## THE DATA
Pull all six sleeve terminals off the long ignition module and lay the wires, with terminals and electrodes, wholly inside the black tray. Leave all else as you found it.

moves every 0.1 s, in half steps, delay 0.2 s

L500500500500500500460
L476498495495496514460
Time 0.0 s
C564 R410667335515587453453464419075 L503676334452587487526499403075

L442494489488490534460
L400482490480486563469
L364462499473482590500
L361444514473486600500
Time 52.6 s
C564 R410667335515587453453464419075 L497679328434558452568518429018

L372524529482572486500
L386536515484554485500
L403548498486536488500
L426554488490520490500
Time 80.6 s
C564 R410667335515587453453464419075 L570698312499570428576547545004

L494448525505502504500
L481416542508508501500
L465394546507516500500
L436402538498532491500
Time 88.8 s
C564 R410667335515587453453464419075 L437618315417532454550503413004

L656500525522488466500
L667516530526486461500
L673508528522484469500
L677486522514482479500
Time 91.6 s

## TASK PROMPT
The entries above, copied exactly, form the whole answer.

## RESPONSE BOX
Pull all six sleeve terminals off the long ignition module and lay the wires, with terminals and electrodes, wholly inside the black tray. Leave all else as you found it.

moves every 0.1 s, in half steps, delay 0.2 s

L500500500500500500460
L476498495495496514460
Time 0.0 s
C564 R410667335515587453453464419075 L503676334452587487526499403075

L442494489488490534460
L400482490480486563469
L364462499473482590500
L361444514473486600500
Time 52.6 s
C564 R410667335515587453453464419075 L497679328434558452568518429018

L372524529482572486500
L386536515484554485500
L403548498486536488500
L426554488490520490500
Time 80.6 s
C564 R410667335515587453453464419075 L570698312499570428576547545004

L494448525505502504500
L481416542508508501500
L465394546507516500500
L436402538498532491500
Time 88.8 s
C564 R410667335515587453453464419075 L437618315417532454550503413004

L656500525522488466500
L667516530526486461500
L673508528522484469500
L677486522514482479500
Time 91.6 s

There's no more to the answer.